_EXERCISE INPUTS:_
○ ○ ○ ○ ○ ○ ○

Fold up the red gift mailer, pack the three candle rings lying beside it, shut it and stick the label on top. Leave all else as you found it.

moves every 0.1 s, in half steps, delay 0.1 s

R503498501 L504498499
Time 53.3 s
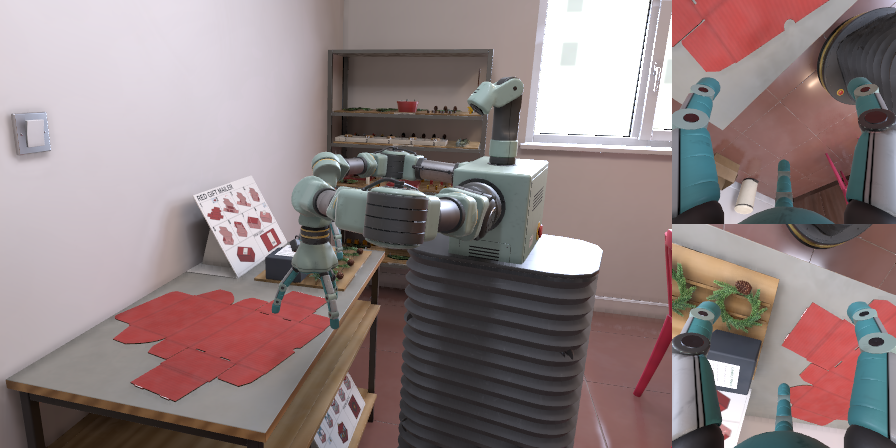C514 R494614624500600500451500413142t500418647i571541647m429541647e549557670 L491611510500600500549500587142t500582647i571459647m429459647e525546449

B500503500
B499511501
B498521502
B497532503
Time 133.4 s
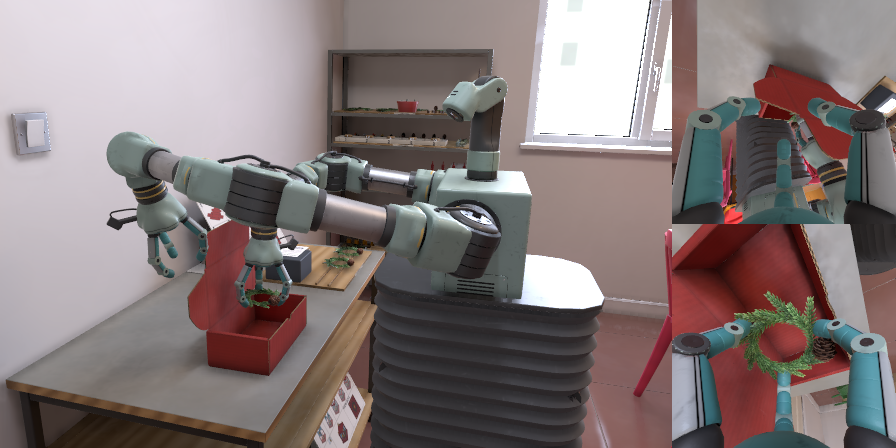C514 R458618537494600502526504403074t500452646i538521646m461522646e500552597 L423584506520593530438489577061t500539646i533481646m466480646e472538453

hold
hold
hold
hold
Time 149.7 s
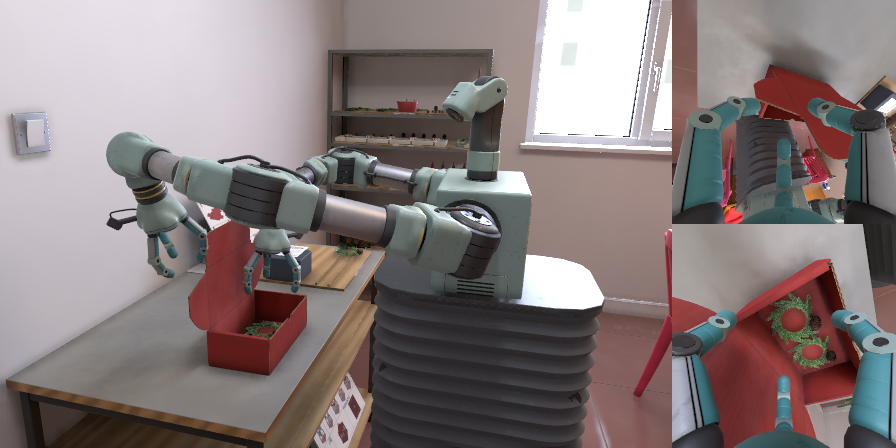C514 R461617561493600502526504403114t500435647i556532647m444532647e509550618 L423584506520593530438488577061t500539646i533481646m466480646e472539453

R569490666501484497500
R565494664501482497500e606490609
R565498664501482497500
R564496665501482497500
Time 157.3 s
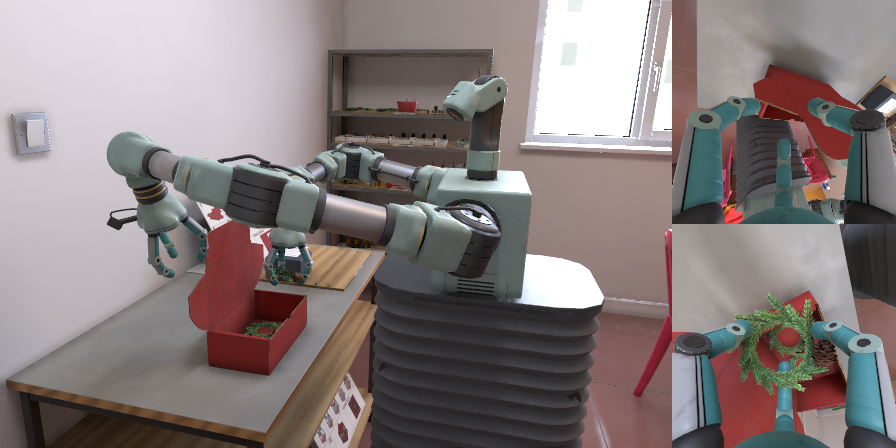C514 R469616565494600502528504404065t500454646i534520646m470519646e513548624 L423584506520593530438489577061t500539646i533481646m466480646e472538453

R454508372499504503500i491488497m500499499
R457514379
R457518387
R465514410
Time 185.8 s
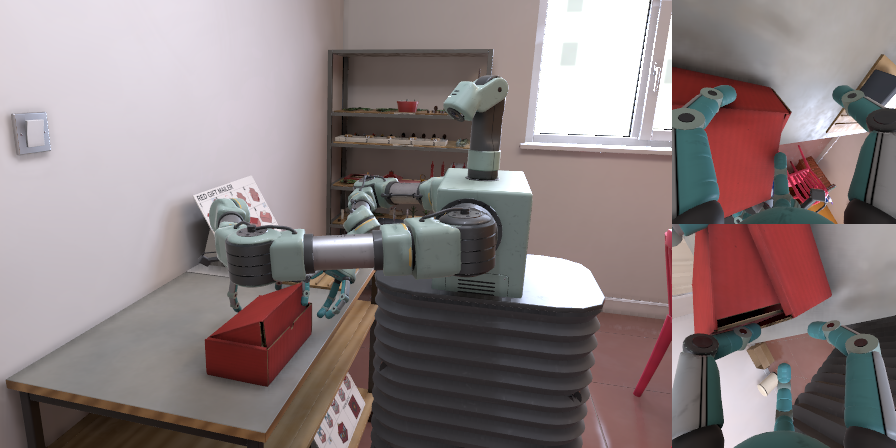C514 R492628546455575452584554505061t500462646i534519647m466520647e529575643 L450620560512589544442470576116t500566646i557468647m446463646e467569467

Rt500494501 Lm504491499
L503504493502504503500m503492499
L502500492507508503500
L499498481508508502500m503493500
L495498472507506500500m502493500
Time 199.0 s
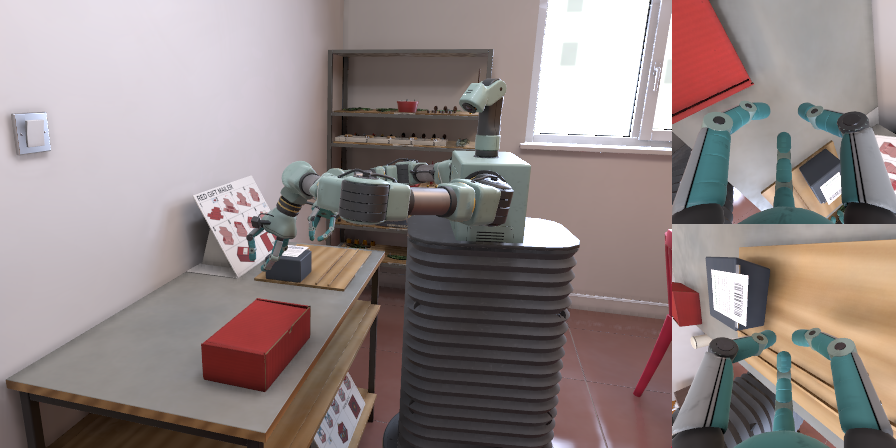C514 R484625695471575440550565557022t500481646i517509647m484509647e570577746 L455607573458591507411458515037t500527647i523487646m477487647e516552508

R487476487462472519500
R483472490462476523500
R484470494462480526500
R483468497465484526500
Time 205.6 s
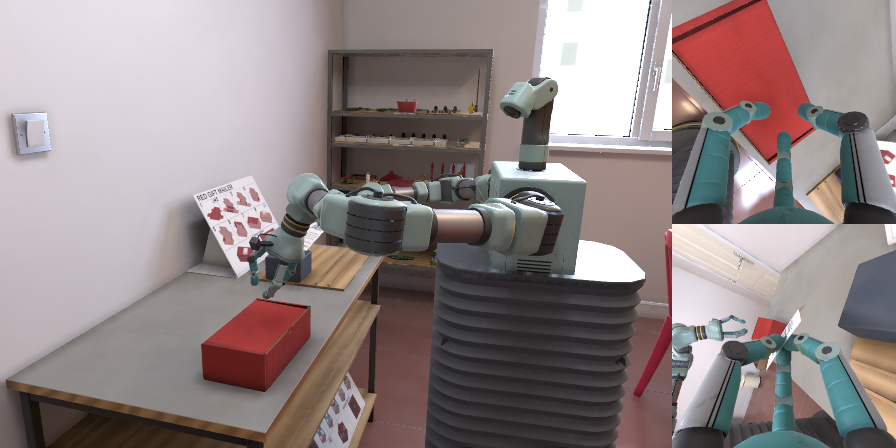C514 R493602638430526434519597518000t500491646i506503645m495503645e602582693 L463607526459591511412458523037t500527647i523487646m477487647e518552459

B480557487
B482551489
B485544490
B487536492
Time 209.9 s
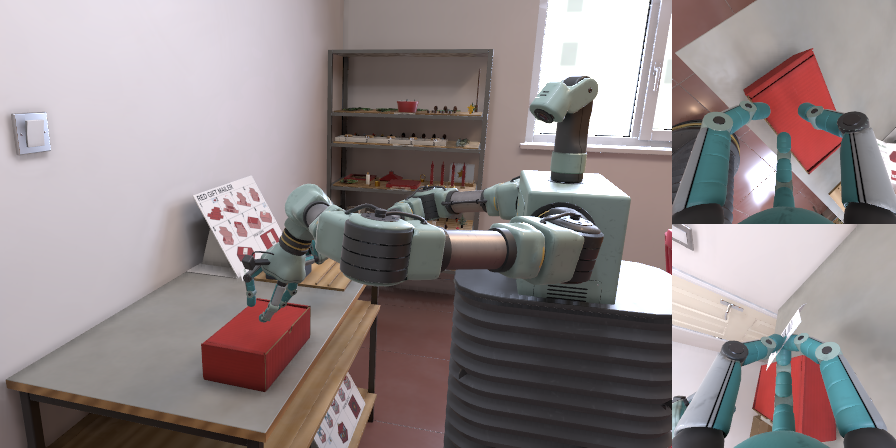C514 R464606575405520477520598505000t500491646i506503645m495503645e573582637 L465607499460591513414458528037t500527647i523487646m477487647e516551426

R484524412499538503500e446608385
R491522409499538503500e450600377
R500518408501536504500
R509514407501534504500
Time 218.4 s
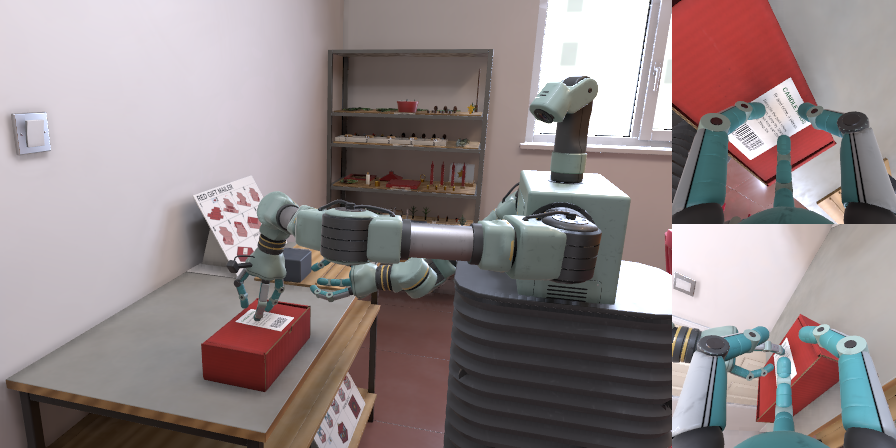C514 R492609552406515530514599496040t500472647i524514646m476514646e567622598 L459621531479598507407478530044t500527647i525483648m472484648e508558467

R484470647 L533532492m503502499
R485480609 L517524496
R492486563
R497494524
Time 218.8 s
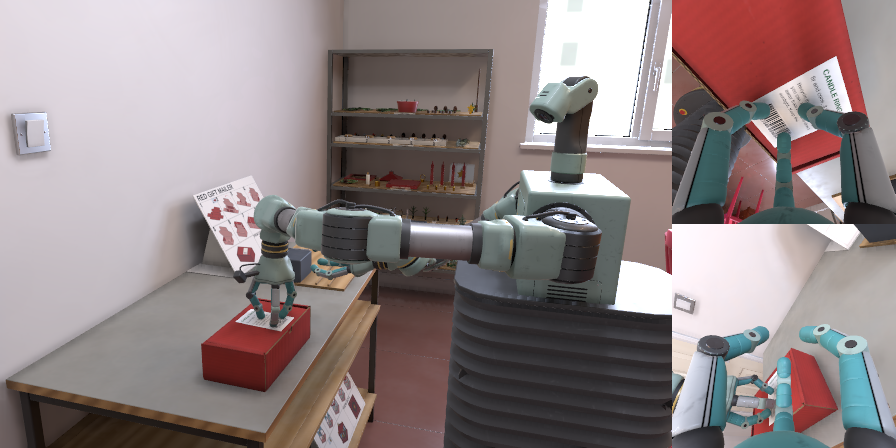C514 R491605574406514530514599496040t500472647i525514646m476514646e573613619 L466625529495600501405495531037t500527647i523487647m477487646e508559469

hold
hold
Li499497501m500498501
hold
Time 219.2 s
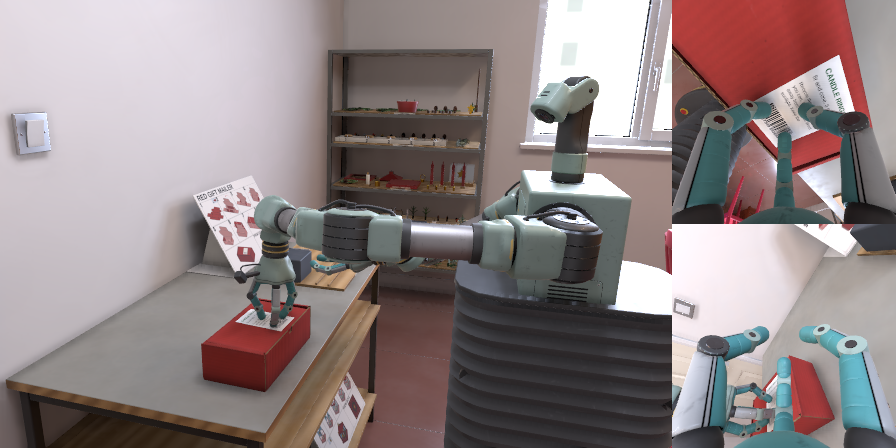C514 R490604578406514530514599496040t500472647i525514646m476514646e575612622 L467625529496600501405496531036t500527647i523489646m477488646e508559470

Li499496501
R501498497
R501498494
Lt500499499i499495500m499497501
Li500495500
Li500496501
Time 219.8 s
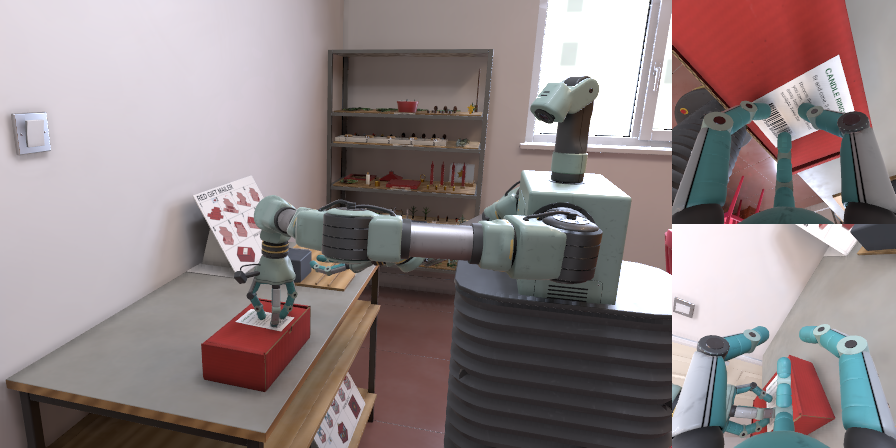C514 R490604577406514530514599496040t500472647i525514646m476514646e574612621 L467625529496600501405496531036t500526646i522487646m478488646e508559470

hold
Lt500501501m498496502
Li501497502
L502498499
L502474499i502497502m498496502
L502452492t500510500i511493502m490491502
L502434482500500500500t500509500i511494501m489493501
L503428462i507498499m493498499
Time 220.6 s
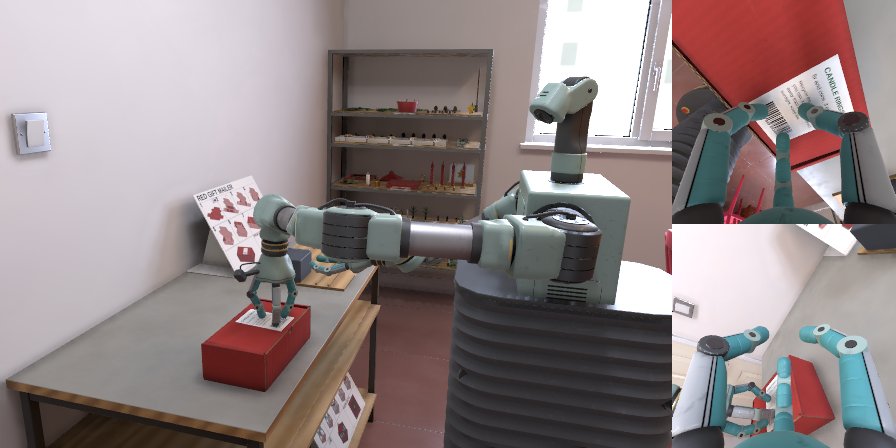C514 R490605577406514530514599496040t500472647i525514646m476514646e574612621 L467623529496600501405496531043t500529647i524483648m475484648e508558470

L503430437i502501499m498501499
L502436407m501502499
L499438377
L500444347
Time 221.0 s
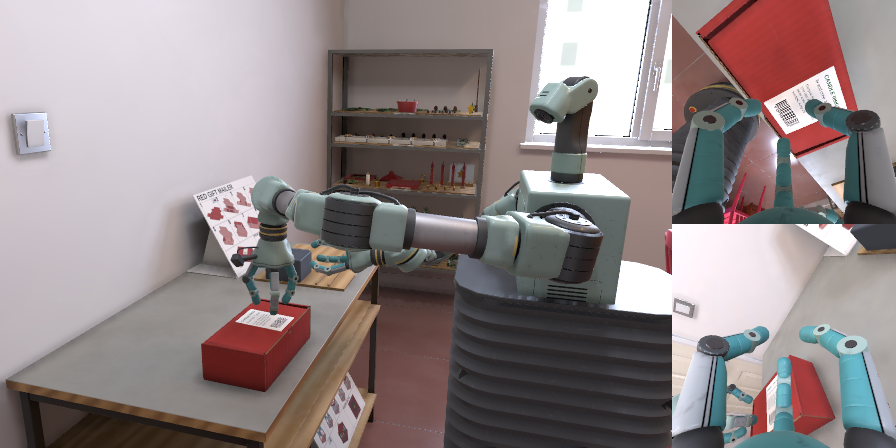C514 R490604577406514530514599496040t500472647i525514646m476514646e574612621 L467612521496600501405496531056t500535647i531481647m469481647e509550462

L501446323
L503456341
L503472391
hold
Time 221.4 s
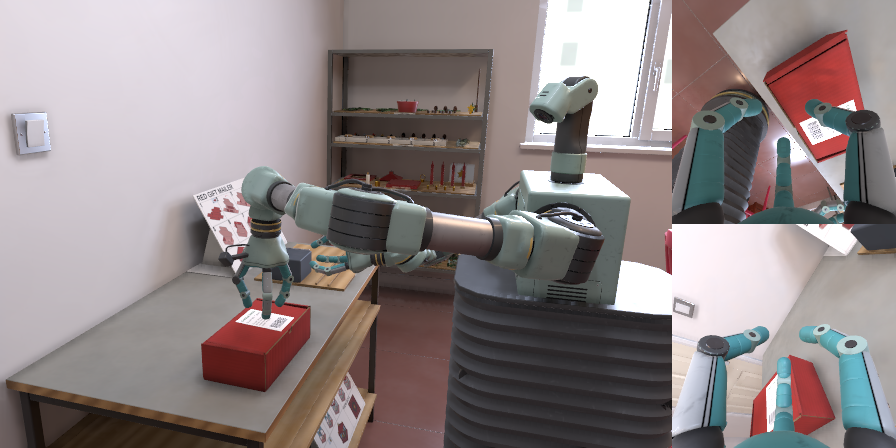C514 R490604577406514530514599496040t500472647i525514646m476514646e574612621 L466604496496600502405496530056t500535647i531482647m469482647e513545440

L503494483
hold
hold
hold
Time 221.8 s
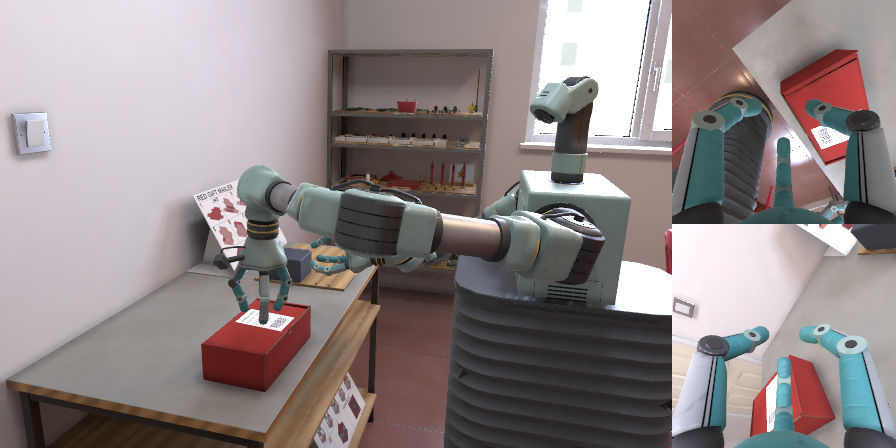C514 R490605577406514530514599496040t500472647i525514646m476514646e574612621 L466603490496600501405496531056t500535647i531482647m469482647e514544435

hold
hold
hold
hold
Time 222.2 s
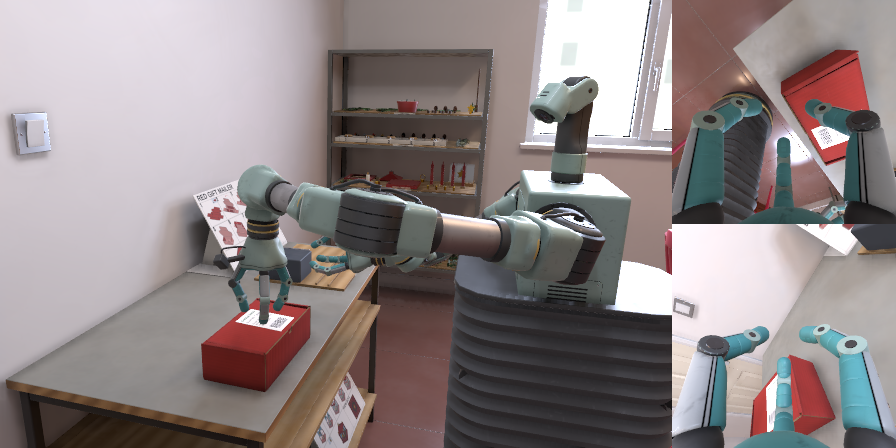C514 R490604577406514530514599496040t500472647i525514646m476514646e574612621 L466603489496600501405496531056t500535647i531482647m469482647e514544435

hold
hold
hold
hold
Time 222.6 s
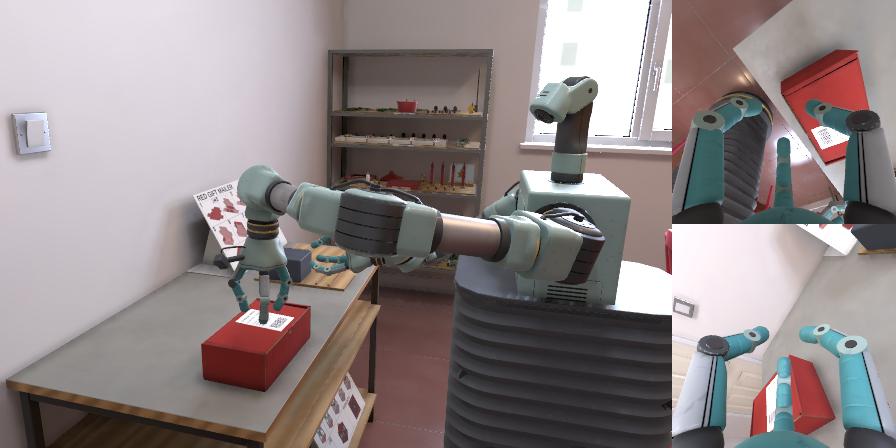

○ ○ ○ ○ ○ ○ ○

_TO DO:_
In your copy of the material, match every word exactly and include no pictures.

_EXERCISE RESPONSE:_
Fold up the red gift mailer, pack the three candle rings lying beside it, shut it and stick the label on top. Leave all else as you found it.

moves every 0.1 s, in half steps, delay 0.1 s

R503498501 L504498499
Time 53.3 s
C514 R494614624500600500451500413142t500418647i571541647m429541647e549557670 L491611510500600500549500587142t500582647i571459647m429459647e525546449

B500503500
B499511501
B498521502
B497532503
Time 133.4 s
C514 R458618537494600502526504403074t500452646i538521646m461522646e500552597 L423584506520593530438489577061t500539646i533481646m466480646e472538453

hold
hold
hold
hold
Time 149.7 s
C514 R461617561493600502526504403114t500435647i556532647m444532647e509550618 L423584506520593530438488577061t500539646i533481646m466480646e472539453

R569490666501484497500
R565494664501482497500e606490609
R565498664501482497500
R564496665501482497500
Time 157.3 s
C514 R469616565494600502528504404065t500454646i534520646m470519646e513548624 L423584506520593530438489577061t500539646i533481646m466480646e472538453

R454508372499504503500i491488497m500499499
R457514379
R457518387
R465514410
Time 185.8 s
C514 R492628546455575452584554505061t500462646i534519647m466520647e529575643 L450620560512589544442470576116t500566646i557468647m446463646e467569467

Rt500494501 Lm504491499
L503504493502504503500m503492499
L502500492507508503500
L499498481508508502500m503493500
L495498472507506500500m502493500
Time 199.0 s
C514 R484625695471575440550565557022t500481646i517509647m484509647e570577746 L455607573458591507411458515037t500527647i523487646m477487647e516552508

R487476487462472519500
R483472490462476523500
R484470494462480526500
R483468497465484526500
Time 205.6 s
C514 R493602638430526434519597518000t500491646i506503645m495503645e602582693 L463607526459591511412458523037t500527647i523487646m477487647e518552459

B480557487
B482551489
B485544490
B487536492
Time 209.9 s
C514 R464606575405520477520598505000t500491646i506503645m495503645e573582637 L465607499460591513414458528037t500527647i523487646m477487647e516551426

R484524412499538503500e446608385
R491522409499538503500e450600377
R500518408501536504500
R509514407501534504500
Time 218.4 s
C514 R492609552406515530514599496040t500472647i524514646m476514646e567622598 L459621531479598507407478530044t500527647i525483648m472484648e508558467

R484470647 L533532492m503502499
R485480609 L517524496
R492486563
R497494524
Time 218.8 s
C514 R491605574406514530514599496040t500472647i525514646m476514646e573613619 L466625529495600501405495531037t500527647i523487647m477487646e508559469

hold
hold
Li499497501m500498501
hold
Time 219.2 s
C514 R490604578406514530514599496040t500472647i525514646m476514646e575612622 L467625529496600501405496531036t500527647i523489646m477488646e508559470

Li499496501
R501498497
R501498494
Lt500499499i499495500m499497501
Li500495500
Li500496501
Time 219.8 s
C514 R490604577406514530514599496040t500472647i525514646m476514646e574612621 L467625529496600501405496531036t500526646i522487646m478488646e508559470

hold
Lt500501501m498496502
Li501497502
L502498499
L502474499i502497502m498496502
L502452492t500510500i511493502m490491502
L502434482500500500500t500509500i511494501m489493501
L503428462i507498499m493498499
Time 220.6 s
C514 R490605577406514530514599496040t500472647i525514646m476514646e574612621 L467623529496600501405496531043t500529647i524483648m475484648e508558470

L503430437i502501499m498501499
L502436407m501502499
L499438377
L500444347
Time 221.0 s
C514 R490604577406514530514599496040t500472647i525514646m476514646e574612621 L467612521496600501405496531056t500535647i531481647m469481647e509550462

L501446323
L503456341
L503472391
hold
Time 221.4 s
C514 R490604577406514530514599496040t500472647i525514646m476514646e574612621 L466604496496600502405496530056t500535647i531482647m469482647e513545440

L503494483
hold
hold
hold
Time 221.8 s
C514 R490605577406514530514599496040t500472647i525514646m476514646e574612621 L466603490496600501405496531056t500535647i531482647m469482647e514544435

hold
hold
hold
hold
Time 222.2 s
C514 R490604577406514530514599496040t500472647i525514646m476514646e574612621 L466603489496600501405496531056t500535647i531482647m469482647e514544435

hold
hold
hold
hold
Time 222.6 s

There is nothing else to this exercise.